Russia Sends Troops Near Border With North Korea and China

Colin Fredericson
By Colin Fredericson
September 28, 2017World News
Russia Sends Troops Near Border With North Korea and China
Russian sailors. (Alexander Aksakov/Getty Images)

Russia just dispatched troops to its border with North Korea and China.

The troops were photographed on Zaozyornaya Hill, near the border confluence of North Korea, China, and Russia.

Russian soldiers with rifles and guard dogs were pictured near the important southeast Russian border crossing, the Daily Mail reported.

Neither Vladimir Putin nor the Russian government has stated what the troops are expecting to encounter, but the Daily Mail hints at preparations for an influx of North Korean refugees, perhaps people expecting a war. Both Russia and China have official policies of booting escaped North Koreans back to North Korea, where they can face execution.

The presence of soldiers comes just after Putin gave his views on what a war in North Korea would look like. He gave the comments while at a conference in China for the BRIC nations.

“Ramping up military hysteria will lead to nothing good. It could lead to a global catastrophe,” said Putin.

The United States has not declared war on North Korea but jumpy North Korean officials and the North Korean state-run news agency claim to have heard such a declaration. North Korean state-run news ran computerized footage of shooting down U.S. military jets and naval vessels.

But Putin might be anticipating military action in North Korea. Fyodor Lukyanov, editor of Russia in Global Affairs said that Russia understands what actions North Korea might take.

He claimed via a Financial Times article, “The Kremlin understands the North Korean psychology.” He added “For North Korea, it is not about bargaining, but survival—Kim Jong Un knows the fate of Iraq’s Saddam Hussein and Libya’s Moammar Gadhafi and sees nuclear missiles as his life insurance.”

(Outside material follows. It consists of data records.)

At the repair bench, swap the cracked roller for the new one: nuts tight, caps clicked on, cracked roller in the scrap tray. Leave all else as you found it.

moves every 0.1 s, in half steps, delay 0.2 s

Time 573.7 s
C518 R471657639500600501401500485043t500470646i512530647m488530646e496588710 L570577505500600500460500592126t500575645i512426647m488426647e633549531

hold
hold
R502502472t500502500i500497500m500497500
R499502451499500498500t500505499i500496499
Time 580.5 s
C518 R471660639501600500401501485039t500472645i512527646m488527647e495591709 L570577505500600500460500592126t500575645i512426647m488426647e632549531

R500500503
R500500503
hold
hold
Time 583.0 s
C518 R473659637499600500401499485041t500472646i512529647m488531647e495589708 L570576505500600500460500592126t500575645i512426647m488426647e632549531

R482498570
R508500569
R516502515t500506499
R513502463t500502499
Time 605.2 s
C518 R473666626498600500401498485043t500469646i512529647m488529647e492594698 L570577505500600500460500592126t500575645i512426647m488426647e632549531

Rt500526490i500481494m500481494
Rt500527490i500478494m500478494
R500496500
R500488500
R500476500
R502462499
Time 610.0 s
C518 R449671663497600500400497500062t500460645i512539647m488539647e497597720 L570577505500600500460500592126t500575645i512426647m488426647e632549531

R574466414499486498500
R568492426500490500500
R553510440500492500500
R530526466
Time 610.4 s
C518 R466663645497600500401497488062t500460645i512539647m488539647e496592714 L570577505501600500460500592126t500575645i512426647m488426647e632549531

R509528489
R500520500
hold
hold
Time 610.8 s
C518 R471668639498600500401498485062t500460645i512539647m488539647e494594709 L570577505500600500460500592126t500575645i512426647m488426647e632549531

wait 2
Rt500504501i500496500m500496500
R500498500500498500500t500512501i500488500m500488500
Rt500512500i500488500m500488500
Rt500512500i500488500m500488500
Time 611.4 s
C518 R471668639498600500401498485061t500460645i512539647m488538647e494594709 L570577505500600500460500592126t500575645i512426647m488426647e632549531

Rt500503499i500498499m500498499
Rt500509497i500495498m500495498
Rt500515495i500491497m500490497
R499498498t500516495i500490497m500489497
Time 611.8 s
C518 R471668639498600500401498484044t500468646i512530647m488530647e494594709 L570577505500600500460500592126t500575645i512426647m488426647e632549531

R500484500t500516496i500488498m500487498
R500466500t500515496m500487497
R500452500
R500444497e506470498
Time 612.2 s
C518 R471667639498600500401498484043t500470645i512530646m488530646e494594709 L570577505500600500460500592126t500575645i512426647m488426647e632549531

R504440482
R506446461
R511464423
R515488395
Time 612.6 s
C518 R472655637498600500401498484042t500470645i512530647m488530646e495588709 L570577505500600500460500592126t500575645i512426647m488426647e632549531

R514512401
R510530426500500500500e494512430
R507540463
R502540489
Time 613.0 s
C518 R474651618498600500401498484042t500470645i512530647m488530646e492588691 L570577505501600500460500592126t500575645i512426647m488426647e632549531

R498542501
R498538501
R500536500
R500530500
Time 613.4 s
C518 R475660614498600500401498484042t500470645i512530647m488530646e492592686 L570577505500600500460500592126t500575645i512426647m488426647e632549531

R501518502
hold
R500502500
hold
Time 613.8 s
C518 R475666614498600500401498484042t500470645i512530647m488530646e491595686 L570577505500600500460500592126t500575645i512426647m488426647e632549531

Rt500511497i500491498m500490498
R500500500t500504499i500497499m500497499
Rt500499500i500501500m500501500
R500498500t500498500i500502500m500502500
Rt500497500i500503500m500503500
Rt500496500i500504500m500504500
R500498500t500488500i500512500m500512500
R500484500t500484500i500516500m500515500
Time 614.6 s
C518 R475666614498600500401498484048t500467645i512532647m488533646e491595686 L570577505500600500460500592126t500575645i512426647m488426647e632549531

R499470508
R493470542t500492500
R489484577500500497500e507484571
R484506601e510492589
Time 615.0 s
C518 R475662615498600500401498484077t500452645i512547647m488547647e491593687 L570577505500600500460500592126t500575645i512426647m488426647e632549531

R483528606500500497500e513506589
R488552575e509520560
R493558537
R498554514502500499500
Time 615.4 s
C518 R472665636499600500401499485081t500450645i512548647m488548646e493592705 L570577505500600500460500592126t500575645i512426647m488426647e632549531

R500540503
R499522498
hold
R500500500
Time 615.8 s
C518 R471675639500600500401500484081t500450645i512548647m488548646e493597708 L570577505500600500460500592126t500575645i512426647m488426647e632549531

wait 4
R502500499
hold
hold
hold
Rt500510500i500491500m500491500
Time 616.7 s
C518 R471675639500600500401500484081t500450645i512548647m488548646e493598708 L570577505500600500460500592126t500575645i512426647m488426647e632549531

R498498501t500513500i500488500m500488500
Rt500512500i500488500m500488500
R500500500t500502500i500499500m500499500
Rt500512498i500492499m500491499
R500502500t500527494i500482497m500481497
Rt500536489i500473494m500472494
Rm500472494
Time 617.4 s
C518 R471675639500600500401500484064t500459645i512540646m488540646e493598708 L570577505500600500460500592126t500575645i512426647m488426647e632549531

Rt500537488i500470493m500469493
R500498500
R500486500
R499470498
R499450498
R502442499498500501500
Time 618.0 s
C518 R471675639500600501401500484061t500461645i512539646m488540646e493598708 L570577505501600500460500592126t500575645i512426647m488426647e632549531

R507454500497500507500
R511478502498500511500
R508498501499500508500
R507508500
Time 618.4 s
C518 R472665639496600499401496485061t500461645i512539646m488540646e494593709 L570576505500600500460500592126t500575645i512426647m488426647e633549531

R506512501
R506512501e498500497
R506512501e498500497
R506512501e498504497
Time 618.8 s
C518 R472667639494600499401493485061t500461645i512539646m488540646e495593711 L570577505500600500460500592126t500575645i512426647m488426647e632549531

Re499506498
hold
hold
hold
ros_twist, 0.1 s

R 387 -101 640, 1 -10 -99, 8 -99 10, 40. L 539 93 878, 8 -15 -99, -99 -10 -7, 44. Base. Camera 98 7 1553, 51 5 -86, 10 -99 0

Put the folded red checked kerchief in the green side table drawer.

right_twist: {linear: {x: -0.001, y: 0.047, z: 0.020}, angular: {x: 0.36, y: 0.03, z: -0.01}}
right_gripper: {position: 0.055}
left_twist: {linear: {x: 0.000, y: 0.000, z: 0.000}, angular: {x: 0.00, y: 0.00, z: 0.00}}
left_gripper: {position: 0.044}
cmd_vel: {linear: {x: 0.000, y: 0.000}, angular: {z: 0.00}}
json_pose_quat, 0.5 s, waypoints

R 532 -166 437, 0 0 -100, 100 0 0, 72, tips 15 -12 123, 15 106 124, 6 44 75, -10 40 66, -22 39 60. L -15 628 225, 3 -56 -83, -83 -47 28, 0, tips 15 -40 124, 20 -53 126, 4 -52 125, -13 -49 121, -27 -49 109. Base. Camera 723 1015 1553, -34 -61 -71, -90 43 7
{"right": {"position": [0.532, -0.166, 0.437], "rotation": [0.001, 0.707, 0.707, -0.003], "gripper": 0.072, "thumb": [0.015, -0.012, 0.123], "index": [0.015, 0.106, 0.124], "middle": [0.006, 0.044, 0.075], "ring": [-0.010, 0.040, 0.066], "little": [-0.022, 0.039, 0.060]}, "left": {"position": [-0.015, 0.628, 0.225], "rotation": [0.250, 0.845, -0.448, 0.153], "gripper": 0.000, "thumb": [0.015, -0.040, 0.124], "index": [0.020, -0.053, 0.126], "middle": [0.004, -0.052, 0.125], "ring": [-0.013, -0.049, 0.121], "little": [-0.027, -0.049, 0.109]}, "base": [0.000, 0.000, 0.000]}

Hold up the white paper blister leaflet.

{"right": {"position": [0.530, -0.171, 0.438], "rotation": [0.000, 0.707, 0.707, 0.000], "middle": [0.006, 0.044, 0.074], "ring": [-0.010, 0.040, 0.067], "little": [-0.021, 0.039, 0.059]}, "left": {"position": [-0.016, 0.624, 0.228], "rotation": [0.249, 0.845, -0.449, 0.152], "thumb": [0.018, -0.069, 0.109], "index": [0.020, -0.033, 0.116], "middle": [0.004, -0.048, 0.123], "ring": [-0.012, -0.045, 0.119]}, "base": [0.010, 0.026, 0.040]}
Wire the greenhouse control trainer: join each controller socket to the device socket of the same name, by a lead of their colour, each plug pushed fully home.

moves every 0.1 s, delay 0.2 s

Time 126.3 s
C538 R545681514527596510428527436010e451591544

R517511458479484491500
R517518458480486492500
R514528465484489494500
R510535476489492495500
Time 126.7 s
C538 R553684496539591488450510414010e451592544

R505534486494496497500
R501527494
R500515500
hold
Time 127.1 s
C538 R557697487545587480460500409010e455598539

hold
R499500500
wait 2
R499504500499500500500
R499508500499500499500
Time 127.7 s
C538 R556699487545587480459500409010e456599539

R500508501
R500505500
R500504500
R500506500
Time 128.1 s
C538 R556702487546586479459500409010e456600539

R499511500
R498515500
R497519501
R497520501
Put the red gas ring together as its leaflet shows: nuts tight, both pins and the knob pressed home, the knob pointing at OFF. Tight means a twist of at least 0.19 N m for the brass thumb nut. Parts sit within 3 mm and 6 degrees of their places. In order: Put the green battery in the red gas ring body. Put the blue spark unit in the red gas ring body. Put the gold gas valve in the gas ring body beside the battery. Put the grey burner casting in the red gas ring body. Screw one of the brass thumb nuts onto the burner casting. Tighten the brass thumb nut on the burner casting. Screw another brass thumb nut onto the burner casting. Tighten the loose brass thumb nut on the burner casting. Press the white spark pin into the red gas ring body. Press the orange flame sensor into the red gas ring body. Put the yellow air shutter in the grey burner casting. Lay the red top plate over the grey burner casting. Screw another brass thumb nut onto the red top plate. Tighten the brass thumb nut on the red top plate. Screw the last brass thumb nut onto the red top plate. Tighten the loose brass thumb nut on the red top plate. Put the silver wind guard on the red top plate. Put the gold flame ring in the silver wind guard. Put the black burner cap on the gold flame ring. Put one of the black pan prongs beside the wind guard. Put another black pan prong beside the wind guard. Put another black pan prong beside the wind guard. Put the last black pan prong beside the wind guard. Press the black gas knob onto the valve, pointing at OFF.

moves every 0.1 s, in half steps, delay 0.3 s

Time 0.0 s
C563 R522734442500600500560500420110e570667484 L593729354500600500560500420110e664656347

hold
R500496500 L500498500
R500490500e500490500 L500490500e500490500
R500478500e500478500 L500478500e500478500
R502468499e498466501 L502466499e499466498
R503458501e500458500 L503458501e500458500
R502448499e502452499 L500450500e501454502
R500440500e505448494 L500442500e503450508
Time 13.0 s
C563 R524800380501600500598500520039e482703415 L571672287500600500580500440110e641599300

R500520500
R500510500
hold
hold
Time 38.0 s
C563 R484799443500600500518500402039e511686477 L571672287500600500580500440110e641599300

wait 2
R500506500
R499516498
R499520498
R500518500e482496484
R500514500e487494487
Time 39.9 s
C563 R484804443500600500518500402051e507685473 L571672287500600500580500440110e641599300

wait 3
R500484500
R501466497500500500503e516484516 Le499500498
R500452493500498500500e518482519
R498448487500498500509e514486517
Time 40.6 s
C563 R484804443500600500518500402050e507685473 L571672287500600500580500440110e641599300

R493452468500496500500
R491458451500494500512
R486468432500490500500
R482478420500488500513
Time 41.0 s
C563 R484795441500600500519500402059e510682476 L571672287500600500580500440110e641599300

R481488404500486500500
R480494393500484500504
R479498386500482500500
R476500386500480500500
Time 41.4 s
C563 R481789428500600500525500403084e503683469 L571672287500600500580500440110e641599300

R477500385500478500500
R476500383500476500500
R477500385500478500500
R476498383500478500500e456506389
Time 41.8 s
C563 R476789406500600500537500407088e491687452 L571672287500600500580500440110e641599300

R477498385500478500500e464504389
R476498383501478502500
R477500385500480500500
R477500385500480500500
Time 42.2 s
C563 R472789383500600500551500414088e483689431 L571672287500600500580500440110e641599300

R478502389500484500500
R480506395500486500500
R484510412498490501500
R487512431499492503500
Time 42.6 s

Others’ views echo Putin, who claimed at the BRIC conference in China, via Foreign Policy, that North Korea “would rather eat grass than abandon their [nuclear weapons] program unless they feel secure.”

Lukyanov and Putin made no mention of other options North Korea has, like how cleaning up its act, ceasing the threatening rhetoric, actually ending the countrywide human rights abuses and abuse of power could also help North Korea foster peaceful relations with the world.

Despite the current threat of North Korea, a recent hearing with U.S. Gen. Joseph Dunford suggests it may be all talk. Dunford is the chairman of the Joint Chiefs of Staff and the highest ranking member of the military.

“While the political space is clearly very charged right now, we haven’t seen a change in the posture of North Korean forces,” said Dunford in front of the Senate Armed Services Committee, on Sept. 26, via CNBC. “We watch that very carefully.”

He also assured U.S. citizens and allies of their safety, guaranteeing that the U.S. military has “postured our forces to respond in the event of a provocation or a conflict. We also have taken all the proper measures to protect our allies—the South Koreans, the Japanese, the force as well as Americans in the area.”